Custom web frameworks are a common source of high cardinality span names.
While default OpenTelemetry instrumentation, for example, Java Servlet, may assign generic span names like GET /my-web-fwk/*, your framework has access to more specific routing information.
Overwrite span attributes in your framework code to create compliant, low-cardinality span names that preserve operational granularity.
Example: Custom Web Framework in Java
Consider a custom web framework that intercepts the generic route /my-web-fwk/* and dispatches requests like /my-web-fwk/product/123456ABCD or /my-web-fwk/user/john.doe.
The default Java Servlet instrumentation produces vague span names (GET /my-web-fwk/*), while directly using request URIs creates high cardinality (GET /my-web-fwk/product/123456ABCD).
The solution is to override span attributes with templated route patterns like /my-web-fwk/product/{productId} or /my-web-fwk/user/{userId}:
@WebServlet(urlPatterns = "/my-web-fwk/*")
public class MyWebFrameworkServlet extends HttpServlet {
@Override
protected void service(HttpServletRequest request, HttpServletResponse response) throws ServletException, IOException {
// Default Servlet instrumentation sets vague span names: `GET /my-web-fwk/*` (and `http.route=/my-web-fwk/*`)

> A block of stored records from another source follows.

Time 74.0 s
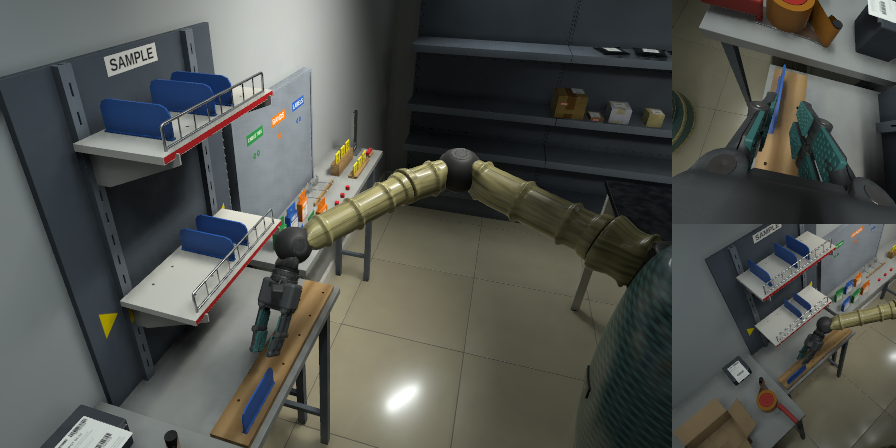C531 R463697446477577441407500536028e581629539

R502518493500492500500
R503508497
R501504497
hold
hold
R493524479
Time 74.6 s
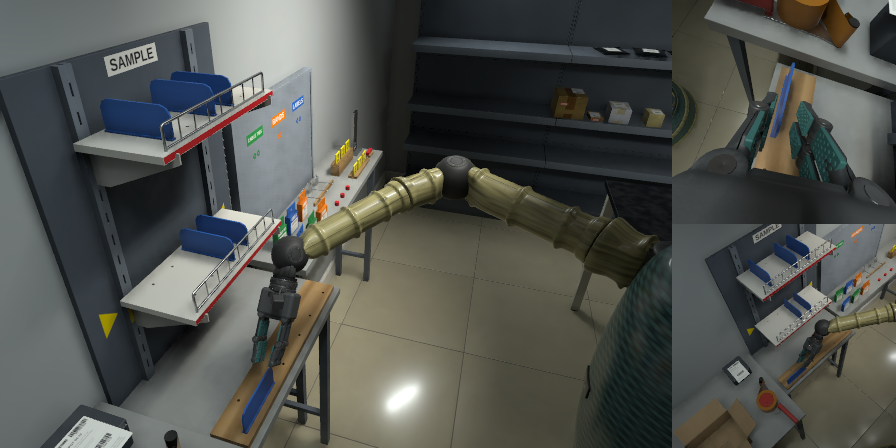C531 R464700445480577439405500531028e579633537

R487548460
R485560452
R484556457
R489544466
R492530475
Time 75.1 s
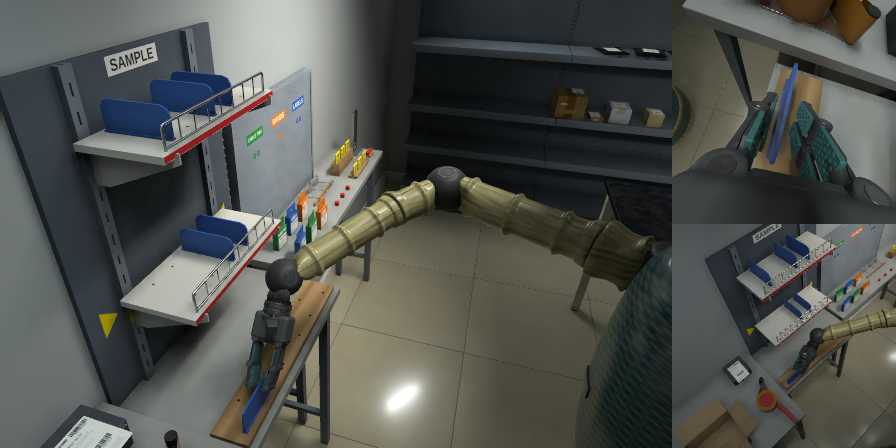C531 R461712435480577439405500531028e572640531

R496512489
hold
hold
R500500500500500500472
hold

// Using the request URI directly would cause high cardinality and violate semantic conventions
// Instead, use the framework's low-cardinality routing information below
// Example routing logic
String uri = request.getRequestURI();
MyWebOperation myWebOperation = getWebOperation(uri);
// Fix span details to add details while complying with semantic conventions and maintaining low cardinality
String httpRoute = "/my-web-fwk/" + myWebOperation.getSubHttpRoute();
Span.current().setAttribute(HttpAttributes.HTTP_ROUTE, httpRoute);
Span.current().updateName(request.getMethod() + " " + httpRoute);
// execute the web operation
myWebOperation.execute(request, response);
}
...
}Compatible components
otelcol.connector.spanmetrics can accept arguments from the following components:
- Components that export OpenTelemetry
otelcol.Consumer
otelcol.connector.spanmetrics has exports that can be consumed by the following components:
- Components that consume OpenTelemetry
otelcol.Consumer
Note
Connecting some components may not be sensible or components may require further configuration to make the connection work correctly. Refer to the linked documentation for more details.